Synchronously improved thermal conductivity and dielectric constant for epoxy composites by introducing functionalized silicon carbide nanoparticles and boron nitride microspheres

Abstract

Polymer-based dielectrics with high thermal conductivity and superb dielectric properties hold great promising for advanced electronic packaging and thermal management application. However, integrating these properties into a single material remains challenging due to their mutually exclusive physical connotations. Here, an ideal dielectric thermally conductive epoxy composite is successfully prepared by incorporating multiscale hybrid fillers of boron nitride microsphere (BNMS) and silicon dioxide coated silicon carbide nanoparticles (SiC@SiO2). In the resultant composites, the microscale BNMS serve as the principal building blocks to establish the thermally conductive network, while the nanoscale SiC@SiO2 as bridges to optimize the heat transfer and suppress the interfacial phonon scattering.

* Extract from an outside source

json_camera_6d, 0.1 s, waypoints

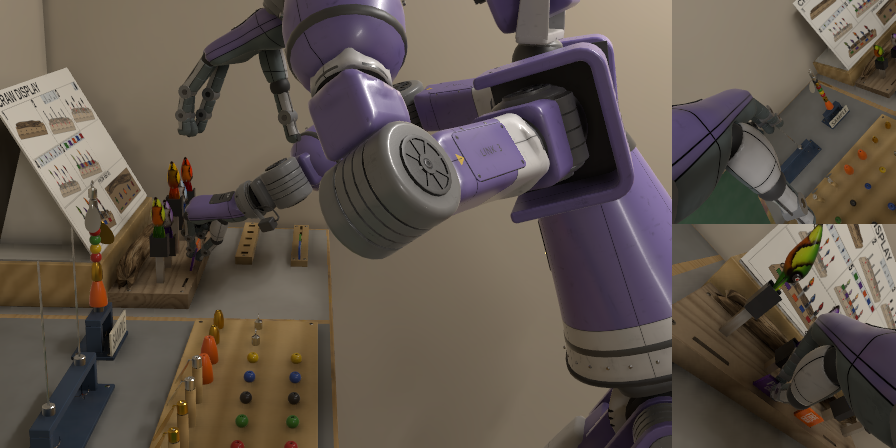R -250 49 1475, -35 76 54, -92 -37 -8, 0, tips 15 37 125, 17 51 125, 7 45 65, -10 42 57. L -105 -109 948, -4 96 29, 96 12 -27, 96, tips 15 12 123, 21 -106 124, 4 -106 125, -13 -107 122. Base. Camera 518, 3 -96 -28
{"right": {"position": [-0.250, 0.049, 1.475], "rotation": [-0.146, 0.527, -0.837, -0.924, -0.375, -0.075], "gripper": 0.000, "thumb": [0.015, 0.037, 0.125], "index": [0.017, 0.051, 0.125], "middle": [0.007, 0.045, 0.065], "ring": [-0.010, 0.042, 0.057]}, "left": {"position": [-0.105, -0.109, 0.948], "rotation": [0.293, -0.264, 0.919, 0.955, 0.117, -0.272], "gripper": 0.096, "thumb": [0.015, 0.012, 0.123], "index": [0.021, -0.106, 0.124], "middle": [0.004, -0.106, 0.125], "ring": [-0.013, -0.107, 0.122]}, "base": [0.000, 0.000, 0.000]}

In addition, the special core–shell nanoarchitecture of SiC@SiO2 can significantly impede the leakage current and generate a great deal of minicapacitors in the composites. Consequently, favorable thermal conductivity (0.76 W/mK) and dielectric constant (∼8.19) are simultaneously achieved in the BNMS/SiC@SiO2/Epoxy composites without compromising the dielectric loss (∼0.022). The strategy described in this study provides important insights into the design of high-performance dielectric composites by capitalizing on the merits of different particles.